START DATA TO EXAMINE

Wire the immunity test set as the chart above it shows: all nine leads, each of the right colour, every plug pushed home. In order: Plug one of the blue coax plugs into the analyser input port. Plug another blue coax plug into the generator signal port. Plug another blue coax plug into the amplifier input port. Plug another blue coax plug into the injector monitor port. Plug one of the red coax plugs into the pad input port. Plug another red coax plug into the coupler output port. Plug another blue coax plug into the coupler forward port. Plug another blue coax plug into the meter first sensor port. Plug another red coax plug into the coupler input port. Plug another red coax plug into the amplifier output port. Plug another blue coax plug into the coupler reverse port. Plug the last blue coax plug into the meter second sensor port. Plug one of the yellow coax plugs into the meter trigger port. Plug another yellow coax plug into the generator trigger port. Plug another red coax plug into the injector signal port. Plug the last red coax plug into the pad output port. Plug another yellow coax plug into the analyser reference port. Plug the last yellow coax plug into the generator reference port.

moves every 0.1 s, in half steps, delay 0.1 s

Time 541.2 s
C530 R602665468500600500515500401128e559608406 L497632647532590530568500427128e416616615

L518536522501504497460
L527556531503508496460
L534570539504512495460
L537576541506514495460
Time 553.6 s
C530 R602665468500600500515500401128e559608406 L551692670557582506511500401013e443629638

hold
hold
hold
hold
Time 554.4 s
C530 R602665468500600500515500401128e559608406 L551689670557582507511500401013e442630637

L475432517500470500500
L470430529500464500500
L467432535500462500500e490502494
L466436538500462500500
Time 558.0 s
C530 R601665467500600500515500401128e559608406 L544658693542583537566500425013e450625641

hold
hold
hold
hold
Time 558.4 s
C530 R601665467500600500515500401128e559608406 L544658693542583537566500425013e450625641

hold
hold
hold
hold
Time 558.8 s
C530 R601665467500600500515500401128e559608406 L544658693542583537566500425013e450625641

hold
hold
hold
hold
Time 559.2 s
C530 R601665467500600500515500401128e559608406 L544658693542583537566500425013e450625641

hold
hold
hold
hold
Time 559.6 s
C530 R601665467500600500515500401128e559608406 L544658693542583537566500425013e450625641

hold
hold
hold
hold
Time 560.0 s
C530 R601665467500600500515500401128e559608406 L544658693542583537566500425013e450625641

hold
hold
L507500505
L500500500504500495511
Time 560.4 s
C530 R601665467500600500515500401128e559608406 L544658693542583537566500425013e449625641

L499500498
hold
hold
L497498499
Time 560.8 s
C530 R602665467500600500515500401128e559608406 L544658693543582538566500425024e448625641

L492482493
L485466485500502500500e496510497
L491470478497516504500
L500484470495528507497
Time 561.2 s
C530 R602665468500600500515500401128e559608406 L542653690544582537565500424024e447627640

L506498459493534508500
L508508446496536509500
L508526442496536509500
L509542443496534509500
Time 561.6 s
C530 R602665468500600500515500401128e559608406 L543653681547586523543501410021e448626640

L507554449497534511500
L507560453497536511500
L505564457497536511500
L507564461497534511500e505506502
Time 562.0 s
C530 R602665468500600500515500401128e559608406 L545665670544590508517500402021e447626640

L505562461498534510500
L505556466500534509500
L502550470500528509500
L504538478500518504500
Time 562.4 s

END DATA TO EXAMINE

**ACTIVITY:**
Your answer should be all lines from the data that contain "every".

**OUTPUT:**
Wire the immunity test set as the chart above it shows: all nine leads, each of the right colour, every plug pushed home. In order: Plug one of the blue coax plugs into the analyser input port. Plug another blue coax plug into the generator signal port. Plug another blue coax plug into the amplifier input port. Plug another blue coax plug into the injector monitor port. Plug one of the red coax plugs into the pad input port. Plug another red coax plug into the coupler output port. Plug another blue coax plug into the coupler forward port. Plug another blue coax plug into the meter first sensor port. Plug another red coax plug into the coupler input port. Plug another red coax plug into the amplifier output port. Plug another blue coax plug into the coupler reverse port. Plug the last blue coax plug into the meter second sensor port. Plug one of the yellow coax plugs into the meter trigger port. Plug another yellow coax plug into the generator trigger port. Plug another red coax plug into the injector signal port. Plug the last red coax plug into the pad output port. Plug another yellow coax plug into the analyser reference port. Plug the last yellow coax plug into the generator reference port.
moves every 0.1 s, in half steps, delay 0.1 s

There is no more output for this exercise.